Stitches in Time
New England’s textile heritage is alive with color and texture at museums and galleries that feature rare antique quilts and modern art tapestries.
New England’s textile heritage is alive with color and texture at museums and galleries that feature rare antique quilts and modern art tapestries. Whether it’s a glimpse inside one of the first mills in the United States or the soft sight of a handmade shawl, New England is home to many textile treasures.
Lowell National Historical Park, Lowell
Guides lead canal tours through the web of waterways that turned Lowell’s mill wheels as early as the 1820s. Now the location of the nation’s first urban national park, this Merrimack Valley city was a hub of America’s industrial -revolution. Park visitors can see textile mills and19th-century commercial buildings. Stories from one-time millworkers are presented at a re-created boarding house. The Suffolk Mills Turbine Exhibit features a restored turbine that shows visitors how water was used to power machinery, and at the Boott Cotton Mills Museum, cloth-weaving frames clank and clamor authentically; visitors can buy the dish towels they produce. 978-970-5000; www.nps.gov/lowe.
New England Quilt Museum, Lowell
A block from the Park Visitor Center, the New England Quilt Museum features contemporary and antique quilts from around the country. The small, intimate galleries display awe-inspiring quilts from the museum’s permanent collection or from one of many rotating exhibits. Related video presentations also add valuable insights into the craft-making tradition. 978-452-4207; www.nequiltmuseum.org.
Wadsworth Atheneum Museum of Art, Hartford
The nation’s oldest public art museum, the Wadsworth Atheneum Museum of Art, houses such collectibles as flapper-era theater costumes from the musical No, No, Nanette and toddler togs embroidered with woolen yarns.
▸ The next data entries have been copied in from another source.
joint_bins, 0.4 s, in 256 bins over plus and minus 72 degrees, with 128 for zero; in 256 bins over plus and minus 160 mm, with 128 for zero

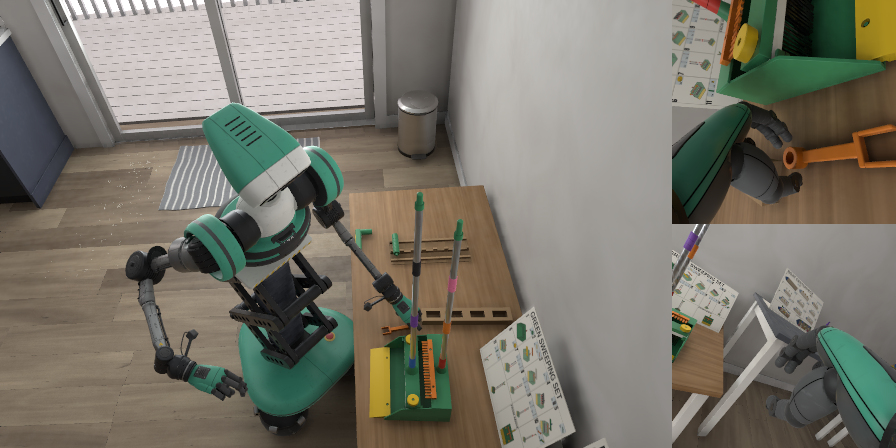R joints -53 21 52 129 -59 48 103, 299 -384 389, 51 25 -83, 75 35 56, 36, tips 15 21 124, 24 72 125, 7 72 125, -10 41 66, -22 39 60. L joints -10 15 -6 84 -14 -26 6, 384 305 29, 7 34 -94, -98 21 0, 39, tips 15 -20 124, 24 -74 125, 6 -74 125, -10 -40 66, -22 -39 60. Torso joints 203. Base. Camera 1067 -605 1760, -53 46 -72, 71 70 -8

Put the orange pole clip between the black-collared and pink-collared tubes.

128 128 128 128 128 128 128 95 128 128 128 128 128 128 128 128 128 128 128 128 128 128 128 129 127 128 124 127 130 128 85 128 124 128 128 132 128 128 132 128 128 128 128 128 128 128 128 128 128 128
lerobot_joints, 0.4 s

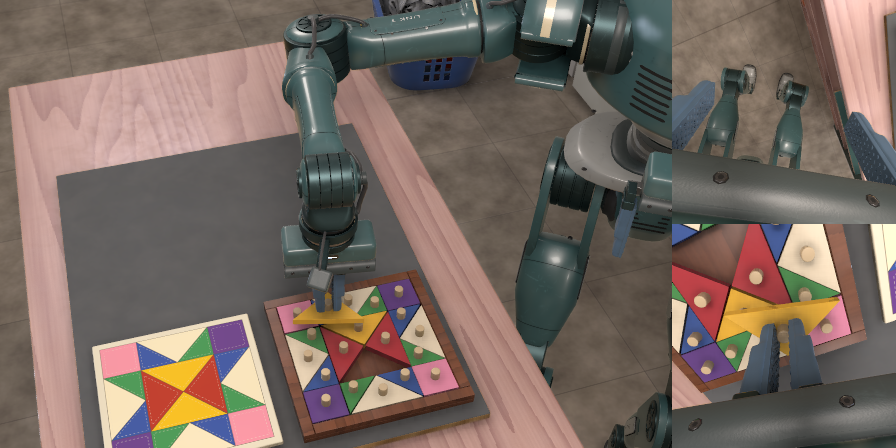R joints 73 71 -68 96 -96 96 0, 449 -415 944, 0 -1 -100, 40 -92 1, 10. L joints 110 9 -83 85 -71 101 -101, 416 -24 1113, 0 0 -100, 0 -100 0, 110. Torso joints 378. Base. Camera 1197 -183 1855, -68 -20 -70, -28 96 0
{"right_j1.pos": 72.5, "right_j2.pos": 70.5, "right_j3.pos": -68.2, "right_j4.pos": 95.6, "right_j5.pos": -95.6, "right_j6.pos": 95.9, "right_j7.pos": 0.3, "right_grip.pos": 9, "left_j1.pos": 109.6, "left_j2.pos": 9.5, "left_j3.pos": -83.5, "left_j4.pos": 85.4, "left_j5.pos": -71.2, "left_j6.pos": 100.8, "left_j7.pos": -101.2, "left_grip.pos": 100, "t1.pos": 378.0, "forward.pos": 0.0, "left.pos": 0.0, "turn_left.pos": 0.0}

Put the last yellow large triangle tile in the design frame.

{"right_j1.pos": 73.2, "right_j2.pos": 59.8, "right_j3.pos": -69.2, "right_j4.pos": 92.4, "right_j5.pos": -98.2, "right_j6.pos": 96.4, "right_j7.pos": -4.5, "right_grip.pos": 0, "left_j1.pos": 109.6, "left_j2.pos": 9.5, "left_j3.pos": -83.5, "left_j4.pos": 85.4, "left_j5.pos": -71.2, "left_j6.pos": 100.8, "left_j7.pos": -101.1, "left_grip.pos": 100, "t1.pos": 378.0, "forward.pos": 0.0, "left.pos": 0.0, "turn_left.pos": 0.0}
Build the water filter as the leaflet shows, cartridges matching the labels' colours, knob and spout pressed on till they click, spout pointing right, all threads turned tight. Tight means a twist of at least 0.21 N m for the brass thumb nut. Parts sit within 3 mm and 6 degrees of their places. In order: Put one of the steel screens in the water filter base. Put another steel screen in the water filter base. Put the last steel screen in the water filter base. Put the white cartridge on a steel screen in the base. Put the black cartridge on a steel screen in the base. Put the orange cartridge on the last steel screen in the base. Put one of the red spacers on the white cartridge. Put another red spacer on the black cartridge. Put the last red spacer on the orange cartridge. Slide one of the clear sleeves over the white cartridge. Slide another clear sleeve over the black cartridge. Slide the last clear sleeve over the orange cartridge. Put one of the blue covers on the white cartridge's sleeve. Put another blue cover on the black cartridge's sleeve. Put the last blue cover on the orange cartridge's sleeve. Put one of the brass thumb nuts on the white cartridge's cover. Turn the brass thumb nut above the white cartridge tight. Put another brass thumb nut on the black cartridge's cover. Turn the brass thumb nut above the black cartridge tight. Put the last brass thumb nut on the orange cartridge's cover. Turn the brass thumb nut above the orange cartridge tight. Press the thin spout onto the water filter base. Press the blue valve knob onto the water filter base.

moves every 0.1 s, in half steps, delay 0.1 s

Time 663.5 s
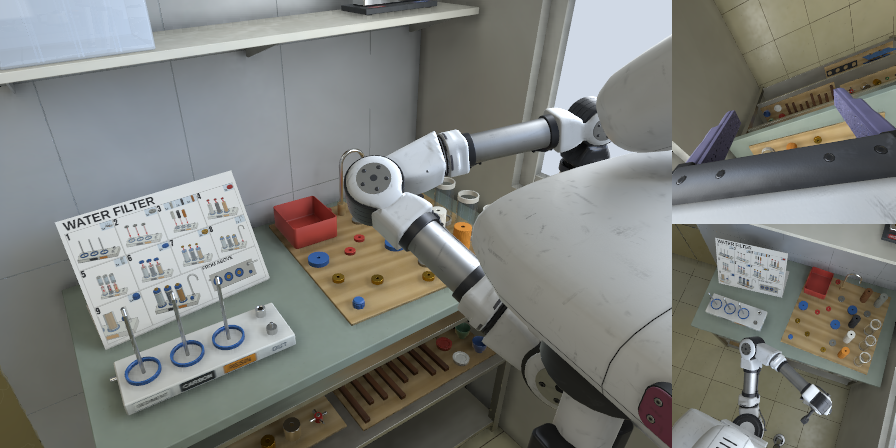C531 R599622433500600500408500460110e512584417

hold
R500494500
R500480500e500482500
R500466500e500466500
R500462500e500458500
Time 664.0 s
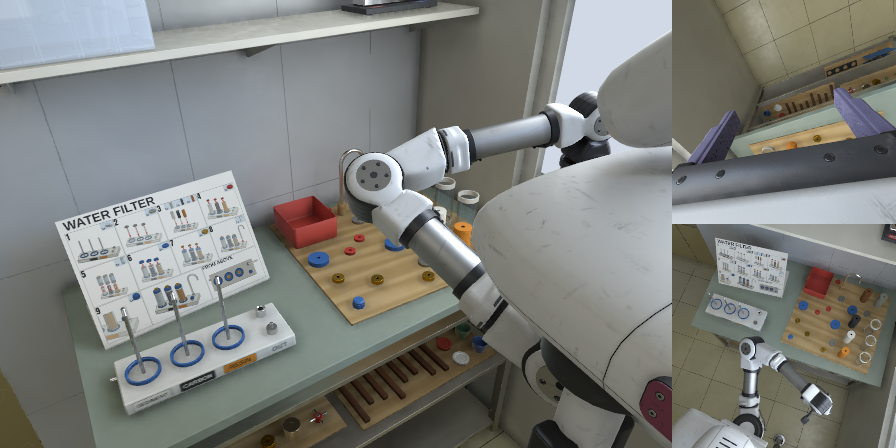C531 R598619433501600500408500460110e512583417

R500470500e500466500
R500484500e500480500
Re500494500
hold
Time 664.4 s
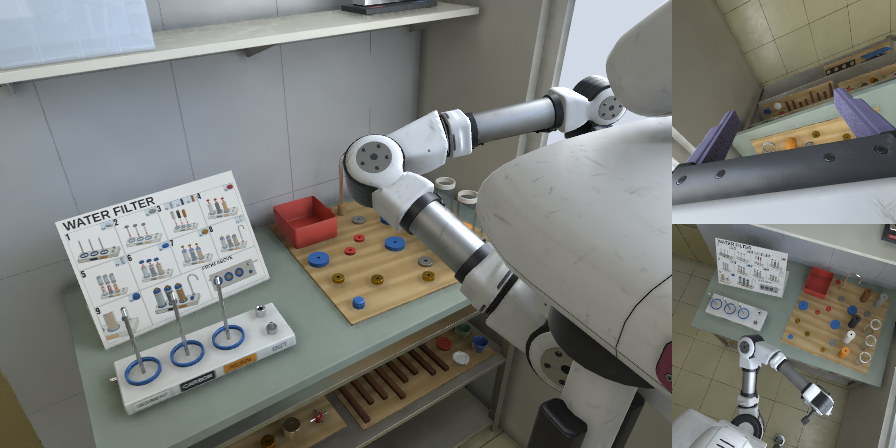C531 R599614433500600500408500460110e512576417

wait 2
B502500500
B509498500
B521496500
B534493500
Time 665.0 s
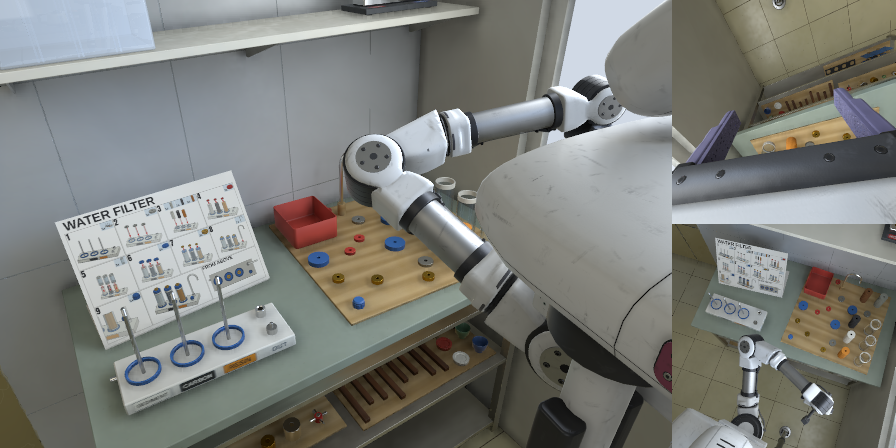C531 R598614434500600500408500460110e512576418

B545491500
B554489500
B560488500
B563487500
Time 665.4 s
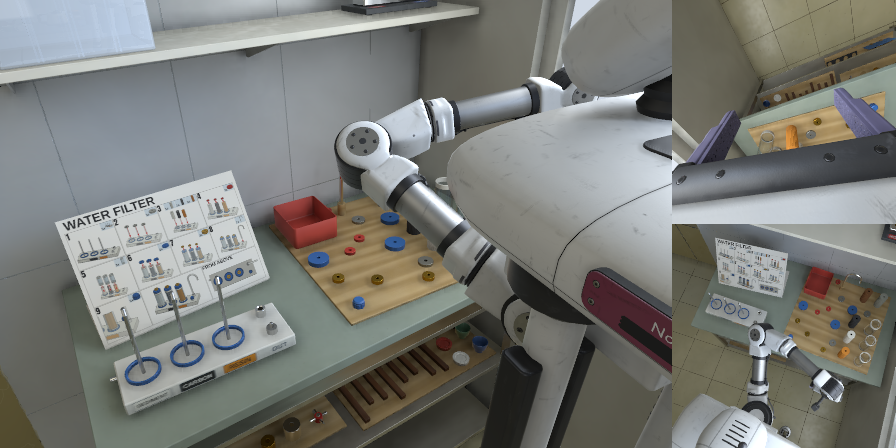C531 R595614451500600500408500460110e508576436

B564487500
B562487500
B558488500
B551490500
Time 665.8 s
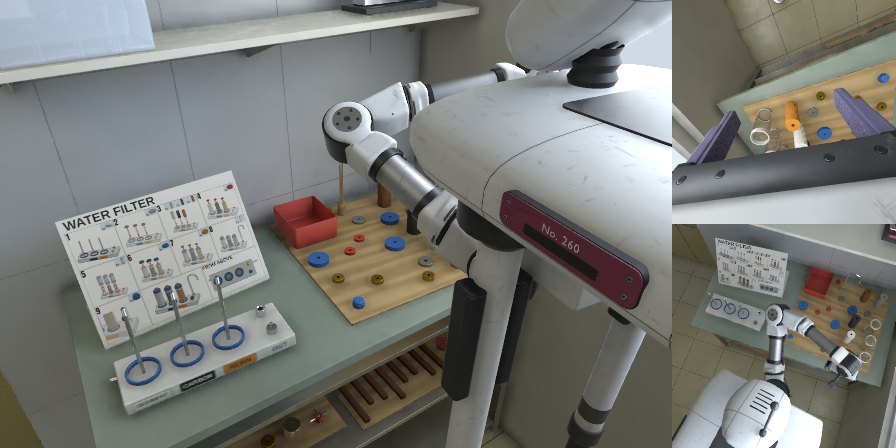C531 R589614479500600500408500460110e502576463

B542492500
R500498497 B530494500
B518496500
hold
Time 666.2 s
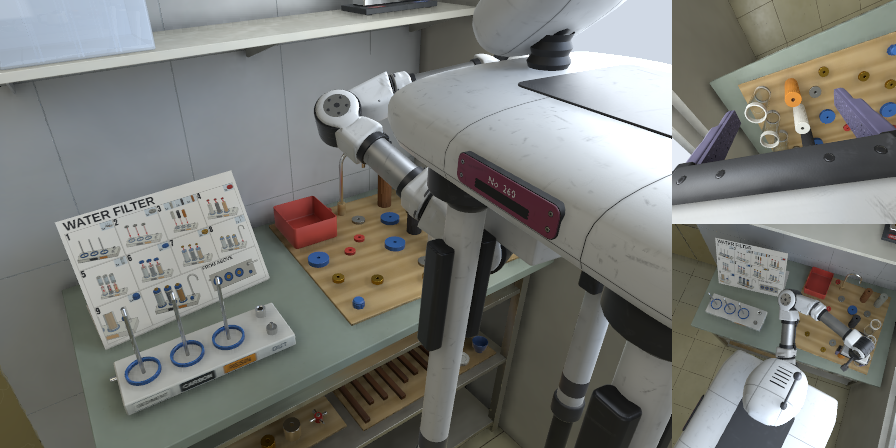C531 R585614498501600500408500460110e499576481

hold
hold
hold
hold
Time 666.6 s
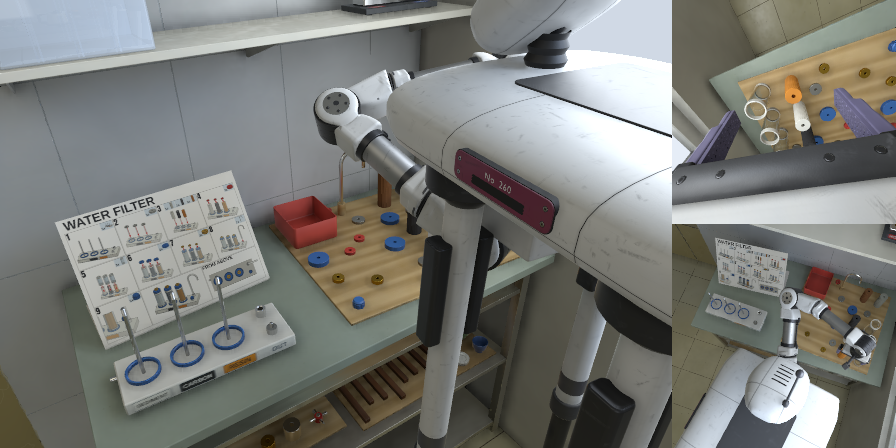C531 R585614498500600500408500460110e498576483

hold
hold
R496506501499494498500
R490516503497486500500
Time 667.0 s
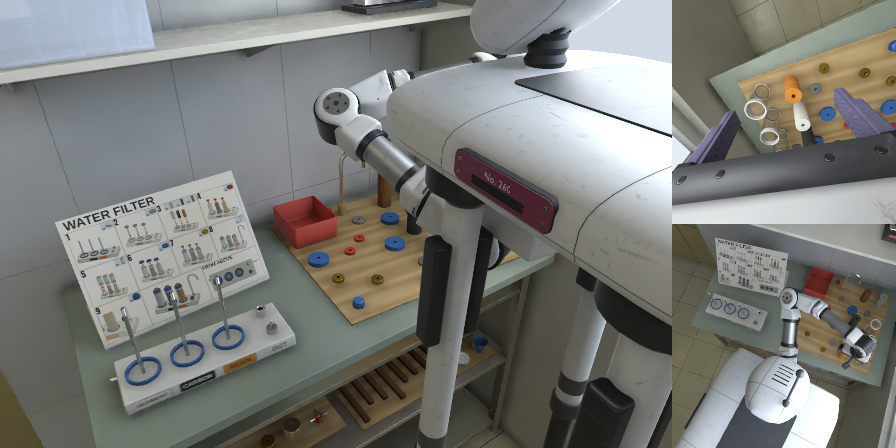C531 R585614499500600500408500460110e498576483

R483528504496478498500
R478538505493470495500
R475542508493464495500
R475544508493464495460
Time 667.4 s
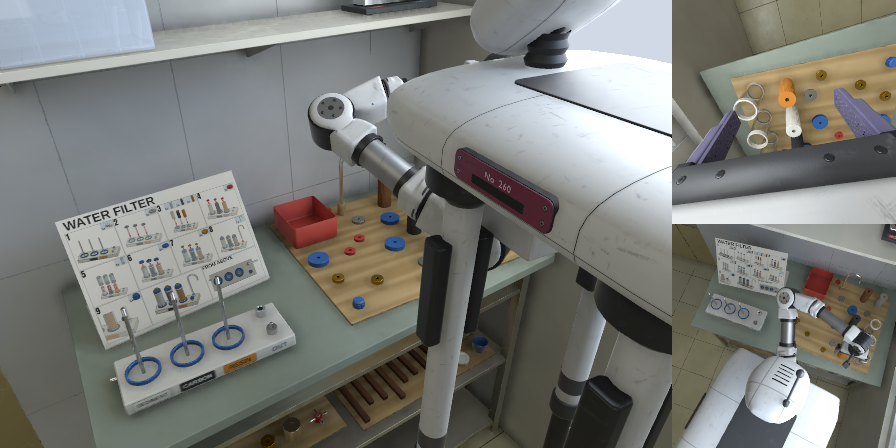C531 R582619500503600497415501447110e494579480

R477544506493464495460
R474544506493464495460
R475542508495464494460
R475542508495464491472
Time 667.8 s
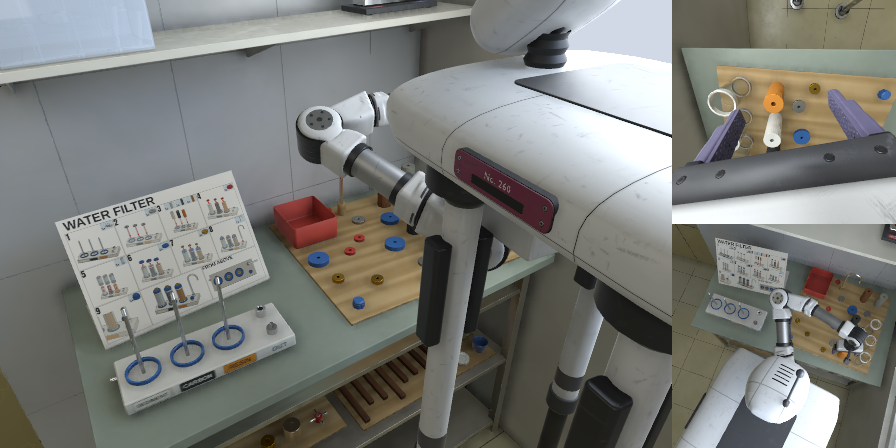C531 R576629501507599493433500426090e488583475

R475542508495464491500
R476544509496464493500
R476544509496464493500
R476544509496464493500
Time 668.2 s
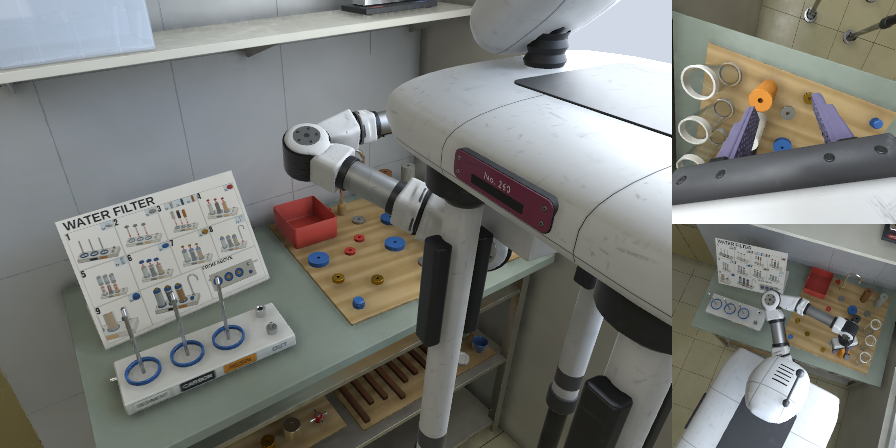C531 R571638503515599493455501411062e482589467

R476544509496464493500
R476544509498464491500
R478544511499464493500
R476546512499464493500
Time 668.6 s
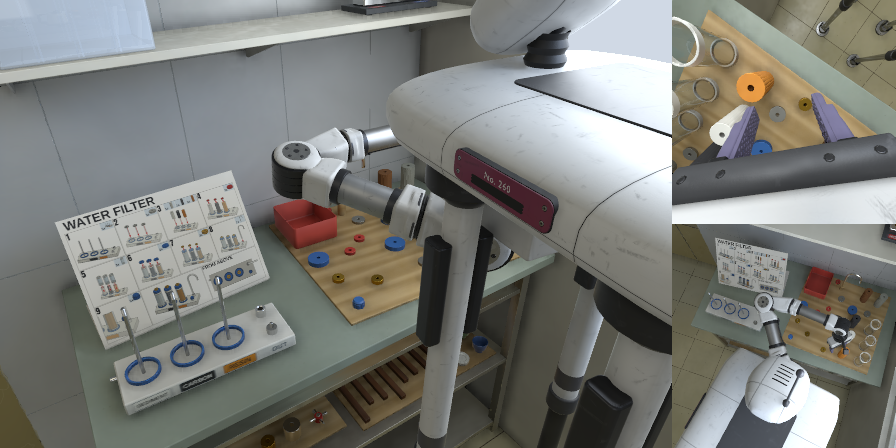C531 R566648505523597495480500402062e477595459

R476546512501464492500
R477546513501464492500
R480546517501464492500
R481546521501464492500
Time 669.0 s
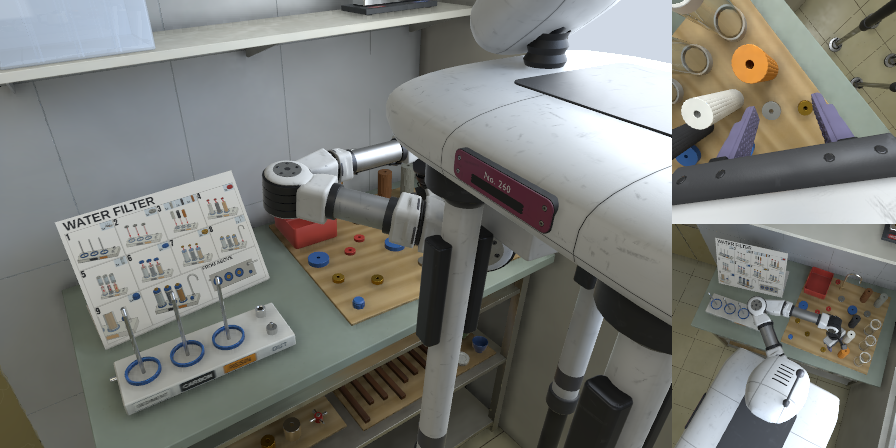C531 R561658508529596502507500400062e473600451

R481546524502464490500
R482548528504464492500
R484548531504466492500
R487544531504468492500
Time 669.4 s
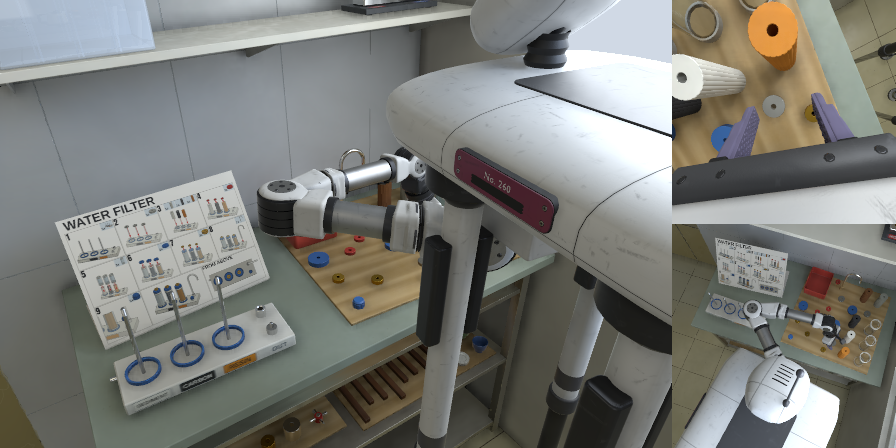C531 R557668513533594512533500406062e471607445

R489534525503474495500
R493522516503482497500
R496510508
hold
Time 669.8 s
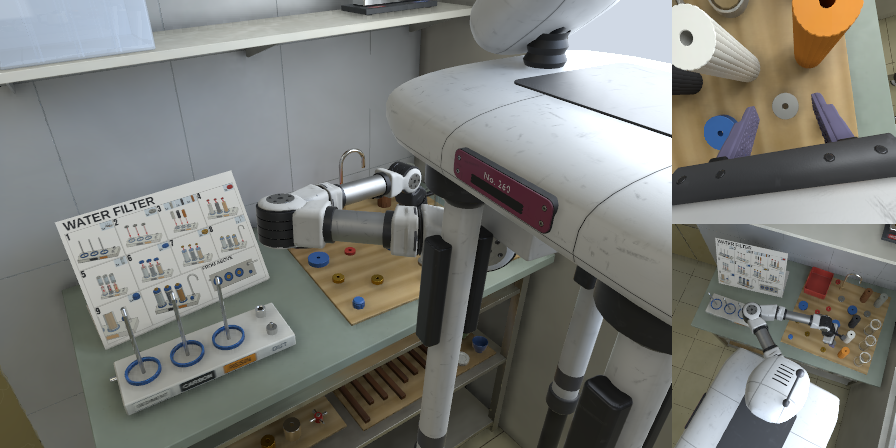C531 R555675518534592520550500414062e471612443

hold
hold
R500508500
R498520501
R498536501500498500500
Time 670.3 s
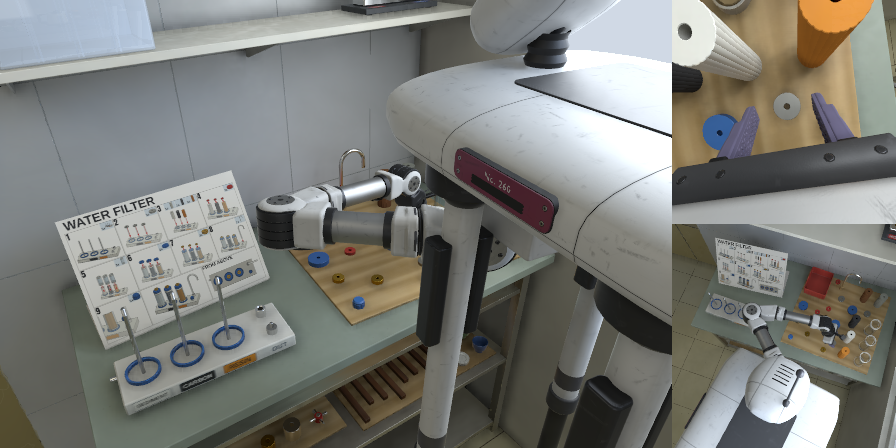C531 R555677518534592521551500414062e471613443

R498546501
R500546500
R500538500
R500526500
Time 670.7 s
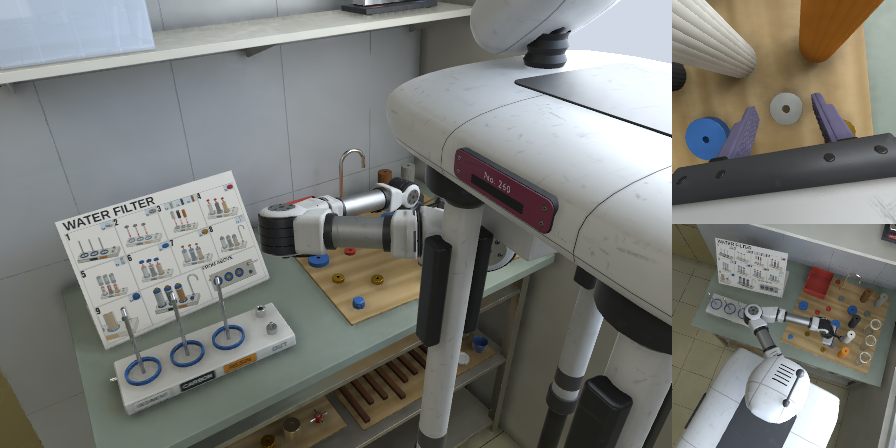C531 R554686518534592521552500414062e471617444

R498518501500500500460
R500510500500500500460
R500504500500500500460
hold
Mannequins and pull-out drawers display well-preserved objects from the museum’s costume and textile holdings. 860-278-2670; www.wadsworthatheneum.org.
Slater Mill, Pawtucket
Where the Blackstone River cascades over Pawtucket Falls, Samuel Slater harnessed its liquid wealth to power the country’s first mechanized textile factory. The original 1793 mill now displays antique machines that once spun cotton fiber into thread. Costumed actors encourage visitors to drill bobbins in the site’s mechanical shop, called the “Apprentice Alcove,” or thresh flax in an 18th-century millwright’s home. 401-725-8638; www.slatermill.org.
Maine Fiberarts Center, Topsham
As the gateway to the state’s hidden and high-profile textile talent, the Maine Fiberarts gallery highlights artists working in a variety of mediums. The center’s revolving exhibits include rugs, quilts and clothing, as well as baskets, beads and paper. Executive director Christine Macchi provides full-color maps of the community’s fiber art studios and farms. 207-721-0678; www.mainefiberarts.org.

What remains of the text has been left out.